Ta perspektywa nie jest ani odległa, ani absurdalna. Nie chcę już wchodzić w powody emigracji tak wielu publicystów i komentatorów z s24, jak i powody, dla których ze środowiska emigracyjnego wytworzyło się wnet kilka grup blogerskich, które wzajemnie oskarżają się o najgorsze i w ogóle nie chcą siebie znać. Animozje te ujawniły się szczególnie przy okazji niedawnej akcji pacyfikującej osoby reprezentujące Blogmedia24 i doprawdy z ubolewaniem patrzyłem na to, jak ludzie kiedyś walczący ramię w ramię nagle sami okładają się pałami, jak w jakimś szale. Moim zadaniem nie jest dociekać kto kogo w jaki sposób i czym dotknął, kto komu jak za skórę zaszedł i kto komu jest winien przeprosiny – pragnę jedynie wskazać na parę rzucających się w oczy zjawisk, które świadczą o tym, że nie mamy do czynienia z procesem spontanicznym i przypadkowym.
Nie od dziś piszę o tym, że jednym z podstawowych, jeśli nie najważniejszym problemem polskiej współczesności jest to, że niemożliwa wydaje się do odtworzenia wspólnota narodowa. Sternicy przemian – ludzie, którzy uznali, że na kompromisie z sowieciarzami można zbudować wolne, niepodległe i nowoczesne państwo – pilnują na wszelkie sposoby, by nie zawiązywały się więzi międzyludzkie o charakterze narodowym. Zauważmy, jak wielką karierę zrobiło w III RP (oczywiście dzięki salonowym mędrkom) określenie „społeczeństwo obywatelskie”, a z jaką niechęcią, jeśli nie pogardą, przywoływany jest zwrot „naród polski” czy „polska wspólnota narodowa”. O tym, że mamy do czynienia z postpeerelem czy nawet neopeerelem świadczy przeniesienie z okresu komunistycznego i udoskonalenie przez establishment mechanizmów skłócania ludzi (pozwalających na blokowanie zawiązywania się więzi). Mechanizmy te były widoczne już u zarania neopeerelu, gdy nie chciano wprost słyszeć o rozliczeniu komunistów i gdy sumiennie dbano o to, by ich lądowanie w „nowej rzeczywistości” było miękkie, czyli by komunistom żyło się lepiej w obecnej Polsce niż w „Ludowej” (!). Zalegalizowanie sowieciarzy jako pełnoprawnych uczestników życia społecznego, politycznego i ekonomicznego nie mogło nie podtrzymać (i zaognić) antagonizmów istniejących w polskim społeczeństwie jeszcze za poprzedniego reżimu, kiedy przecież widziało się na własne oczy, jak się powodzi ludziom związanym z czerwoną nomenklaturą. Kolejnym mechanizmem generującym w III RP trwały konflikt społeczny było zamykanie ust osobom czy grupom domagającym się budowy państwa na zdrowych fundamentach. Twierdzono, że taka (tzn. w istocie postkomunistyczna) ma być Polska, że „miłosierdzie wymaga”, by się „nie mścić”, że w szeregach sowieciarzy było pełno fachowców i nie można ich odstawiać na boczny tor, że nie można dyskryminować, i głoszono z całkowitą powagą tym podobne banialuki. To również nie mogło nie wywoływać antagonizmu (znów – przeniesionego z okresu peerelowskiego, kiedy to krytyka monopartyjnej nomenklatury była niedozwolona).
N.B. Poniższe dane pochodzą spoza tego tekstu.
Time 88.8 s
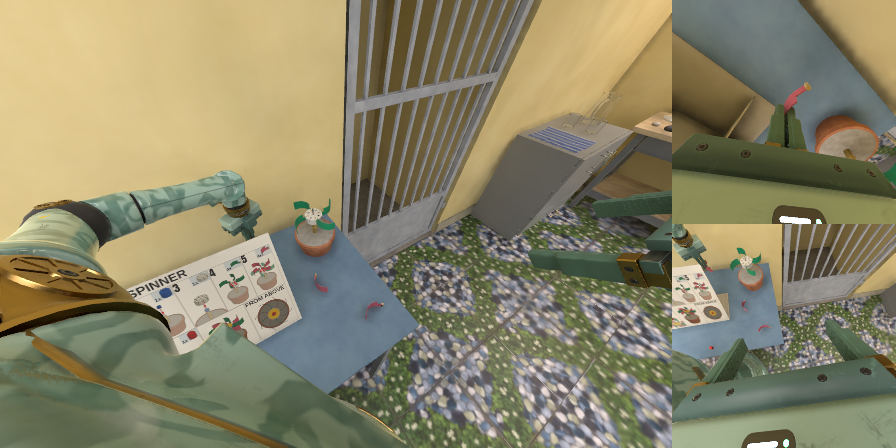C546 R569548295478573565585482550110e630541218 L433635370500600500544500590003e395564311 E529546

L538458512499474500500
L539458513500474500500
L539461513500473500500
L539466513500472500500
Oprócz jednak tych mechanizmów o skali, by tak rzec, globalnej (makrospołecznej), wprowadzono subtelne mechanizmy mikrospołeczne, generujące konflikty w skali wewnątrzgrupowej czy wewnątrzśrodowiskowej. Pilnowano tego, by pozostawały we wzajemnym (śmiertelnym zwykle) skłóceniu najrozmaitsze ugrupowania prawicowe i to skłócenie pokazywano potem jako dowód „obłędu zoologicznych antykomunistów” czy permanentnej niezdolności tychże ugrupowań do zajmowania się polityką na serio. Nie muszę dodawać, że w ten sposób tworzono przedpole do twórczych działań (powracających na ministerialne stołki zawsze w glorii chwały) komunistów, dla których władza jest żywiołem, odkąd do niej po trupach doszli z armią czerwoną. Te mechanizmy znakomicie funkcjonują przy próbie (przynajmniej częściowego) zrekonstruowania wspólnoty narodowej dzięki wykorzystaniu Internetu.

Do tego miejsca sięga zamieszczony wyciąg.